The histogram observation carries trace_id as a Prometheus exemplar so Grafana's Prometheus → Tempo jump works without external join tables. Exemplars are only exposed on the OpenMetrics negotiation path (Accept: application/openmetrics-text) — the /metrics handler advertises both formats and Prometheus 2.5+ scrapes the right one automatically.

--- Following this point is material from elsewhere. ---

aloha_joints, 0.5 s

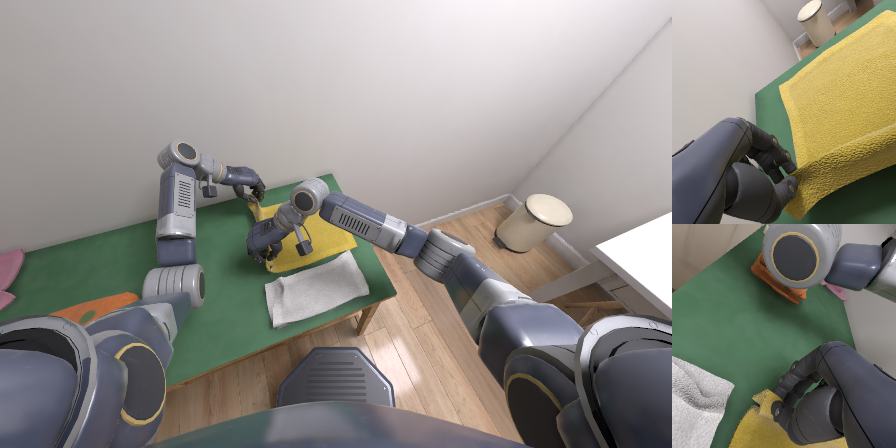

Total cardinality upper bound: 4 audiences × ~7 methods × ~200 templates × 6 status classes ≈ 33k series in the worst case. Real-world will stay much lower because most templates only see a handful of methods.

Forbidden labels

The following labels are explicitly banned from Phase-5-and-later metrics without a superseding ADR:

  • tenant_id — high cardinality, principal-identifying, and available on Tempo spans for per-request drill-down. Do not re-surface it as a metric label.
  • user_id — same reasoning.
  • route / path — unbounded (Huma registers dozens of routes per module). Use a route-template shim when request-counting becomes necessary; do not label by raw path.
  • http_status below a bucket — prefer status_class (2xx, 4xx, 5xx) if a status dimension is ever needed.

Principles

  1. Every label must have a bounded domain known at code-review time.
  2. Prefer a tier-level label (tenant_kind, environment) over an instance-level label (tenant_id, user_id).
  3. If you want high-cardinality visibility, use a trace attribute in Tempo, not a Prometheus label. The two systems are complementary.
  4. New labels land in a new ADR, not a PR. Renaming a label is a new ADR. Removing a label is a new ADR. This is load-bearing because recording rules and dashboards depend on the schema.
  5. Zero-observation series are not initialized. /metrics will not emit a family until its first recorded observation. Dashboards must handle no data gracefully; do not preload fake observations.

Consequences

  • Operators accept that per-tenant metric drill-down goes through Tempo, not Prometheus.
  • Adding a new metric is a two-line code change; adding a new label is an ADR.
  • The existing dashboards provisioned by docker-compose.observability.yml are safe to treat as code — regenerating them against a new backend build will never silently drop panels.

Implementation

  • Metric definitions live in backend/pkg/sdk/metrics/metrics.go.
  • Label-schema tests live in backend/pkg/sdk/metrics/metrics_test.go — they fail loudly if a label is renamed or a new label is added without updating the tests.
  • The /metrics handler is registered in backend/cmd/server/main.go behind METRICS_ENABLED=true (default on).

Alternatives considered

  1. Use the OpenTelemetry metrics SDK instead of Prometheus client_golang. Rejected for Phase 5 because OTEL metrics is still maturing and the Prometheus client's promhttp handler is the simplest shippable surface. A future ADR may flip this.
  2. Salted HMAC hash of tenant.id as a label. Rejected: still high cardinality (50k tenants ⇒ 50k series), still principal-identifying under correlation attacks. The cost is real; the benefit is marginal; Tempo covers the use case.
  3. Per-route request counters as the first metric family. Rejected for Phase 5.3 specifically — the cardinality trap is easy to walk into and the three chosen families deliver more tenancy-plan-relevant data. A future sub-phase can add request counters behind a route-template normalization. (Resolved 2026-05-16: ADR-0005 Phase B added orkestra_http_request_duration_seconds using the Chi route template, satisfying the "route-template normalization" requirement.)